Nah verwandt, aber rechtlich nicht gleichgestellt: Schimpansen


New York - Schimpansen sind unsere nächsten Verwandten. Und doch sperren wir sie ein. Um das zu ändern, reichten Tierschützer der Gruppe Nonhuman Rights Project Klage vor einem US-Gericht ein. Ihr Ziel: Persönlichkeitsrechte für Schimpansen. Sie wollten damit erreichen, dass die Primaten zumindest teilweise rechtlich dem Menschen gleichgestellt werden. Doch ihre Klage wurde jetzt abgewiesen.

Das Gericht begründete seine Ablehnung damit, dass ein Schimpanse keine "Person" gemäß des sogenannten Habeas Corpus sei. So hieß es am Donnerstag in einer schriftlichen Urteilsbegründung des Gerichts in Albany im Bundesstaat New York.

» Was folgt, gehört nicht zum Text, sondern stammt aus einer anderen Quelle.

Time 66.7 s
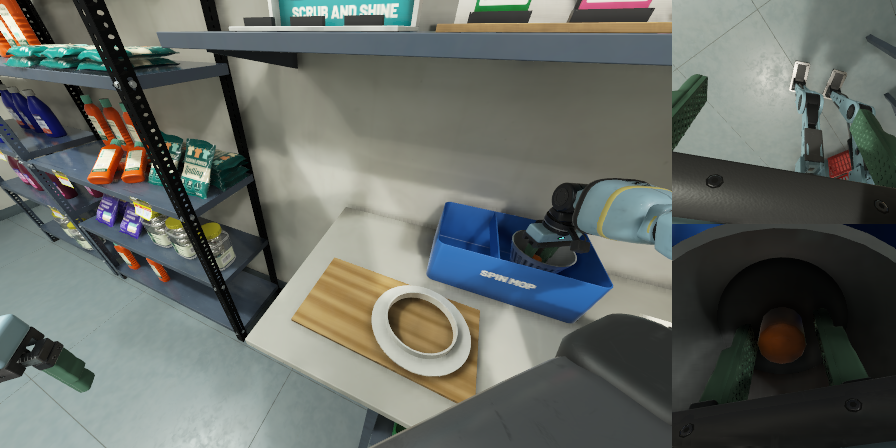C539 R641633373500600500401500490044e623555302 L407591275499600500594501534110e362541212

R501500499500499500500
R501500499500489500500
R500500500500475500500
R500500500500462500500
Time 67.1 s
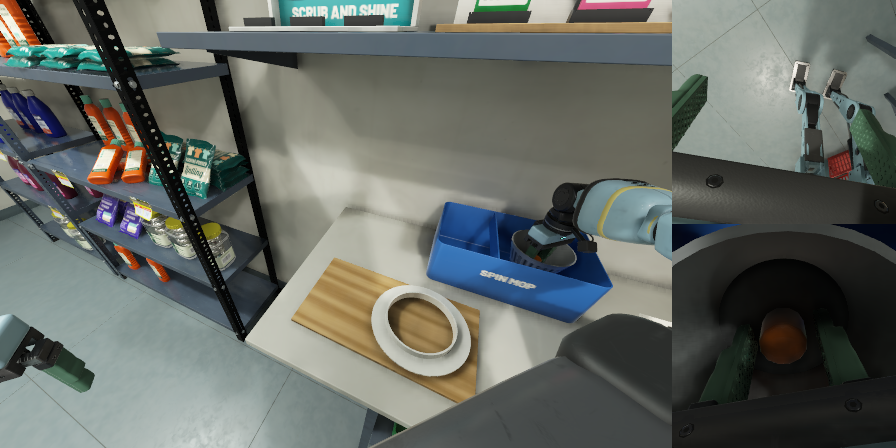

Der Begriff Habeas Corpus ("Du habest den Körper") wurde im Mittelalter in Haftbefehlen verwendet. In der englischen Habeas-Corpus-Akte wurde 1679 festgehalten, dass jede Verhaftung eines englischen Untertanen begründet und von einem Richter geprüft werden muss.

Dieses Prinzip ist auch in der US-Verfassung enthalten. Um darunterzufallen, müssten Schimpansen aus Sicht des Gerichts fähig sein, rechtliche Verantwortung und gesellschaftliche Pflichten zu übernehmen.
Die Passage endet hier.